As investors, we can suffer from short attention spans

This happens because we are constantly stimulated through various channels, and feel the need to be constantly connected.

We investors are supposed to be good listeners and pay attention to everything that you are here to tell us. After all, our decision is important. We are here to choose whether to give you money or not, and to make that choice, we need enough information— your metrics, product, team, and more.

But because we live in the age of constant stimulation and instant gratification, we often can derail and browse through X while you are talking about your product, or we’re formulating our next question before you are done answering our previous one. I heard the story of an investor who actually fell asleep during a Zoom pitch. You get the idea.

I do not deny that this is a blatant problem in the investing world and a cause of many mistakes. However, now that you know what you are working with, here’s a piece of advice.
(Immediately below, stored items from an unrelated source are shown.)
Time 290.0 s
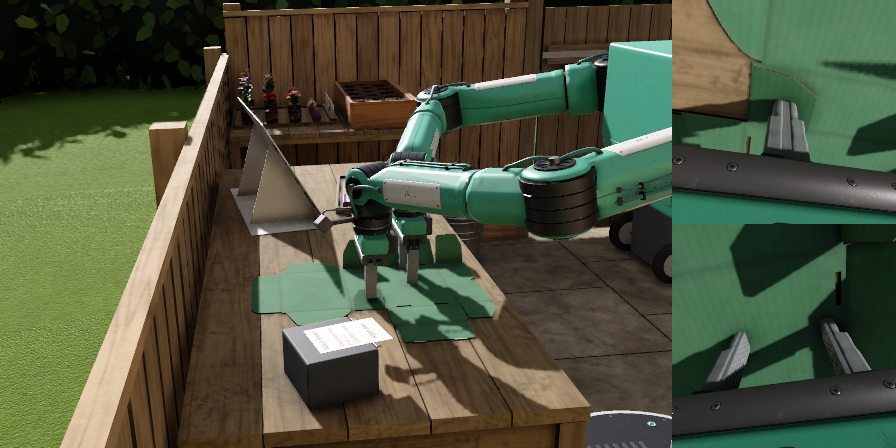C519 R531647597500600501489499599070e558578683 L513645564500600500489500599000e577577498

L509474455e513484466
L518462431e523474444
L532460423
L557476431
If you are talking about your company, and the venture capitalist at the table is on their phone all the time, first, don’t take it personally, and second, change the tone of your conversation. Make them feel included, like it is a two-way dialogue instead of a unilateral presentation. The more engaged we feel during our time together, the less likely we are to search for this stimulation elsewhere. When sharing your story, it also helps to be clear instead of drifting around from point to point. This makes it more likely that we’ll pay attention.

I would also advise you to craft your pitch in a way that engages both the left and right brain. Provide numbers and facts, but don’t forget to add a personal story and a personal touch to emotionally involve the investors. Another technique: If you notice that the investor is distracted or losing focus, address them by their name. Finally, choose meeting places with minimal distractions — for instance, a conference with 500 attendees constantly passing by is a poor choice for a conversation.
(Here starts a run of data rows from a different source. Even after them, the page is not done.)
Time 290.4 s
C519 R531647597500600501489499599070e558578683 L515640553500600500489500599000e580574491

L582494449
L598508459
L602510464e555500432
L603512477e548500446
One of the worst mistakes investors make is driven by the lack of independent thinking and FOMO

Another problem that is plaguing the venture capital industry right now is the lack of independent thinking. Many venture capitalists I know, when I ask them about the best deal they have ever invested in, they bring up a company that nobody else believed in and was, potentially, about to fold. I cannot help but ask myself: Why, for many others, the primary question remains “Who else is investing in this funding round?”

It is unfortunate, but it is a psychological issue that you need to understand if you are raising money, because the way you introduce the company will likely determine whether VCs will fund it or not. If you are able to create FOMO (fear of missing out) around your industry and your startup (we are less valuable when we are in search of) and can project a confident image, then you’re more likely to get the funds you need. Conversely, if VCs see you as a company that is struggling to gain traction and get investors on board, their fears and survival instincts will be triggered, and they will see your project as something to stay away from.
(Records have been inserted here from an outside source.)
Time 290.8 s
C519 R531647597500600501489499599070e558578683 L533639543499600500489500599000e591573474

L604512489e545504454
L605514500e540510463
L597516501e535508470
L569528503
We know that VCs are human and make mistakes and those mistakes can be costly, despite their desire to approach situations objectively and the increasing diversity that is permeating within the funds. The three subjective aspects I shared above are only three of many additional elements that can influence our decisions. This is unlikely to change. Temperament traits — for example, if you are an introvert or extrovert — and points of view surrounding the world’s events also impact our choice, and honestly, even personal preferences can have the final say.

However, even if you have overcome these hurdles or managed to find a way to work with them, it doesn’t negate the chemistry that should exist between a VC and a founder. If things go well, you will be working together for 10 or 15 years, and it’s crucial that you speak the same language. Therefore, it makes sense to prioritize investors with whom you are a match. Given the abundance of information in the media and on social networks, all you need to do is carefully get to know the investors you plan to pitch to. For example, today you’ve gotten to know me a bit.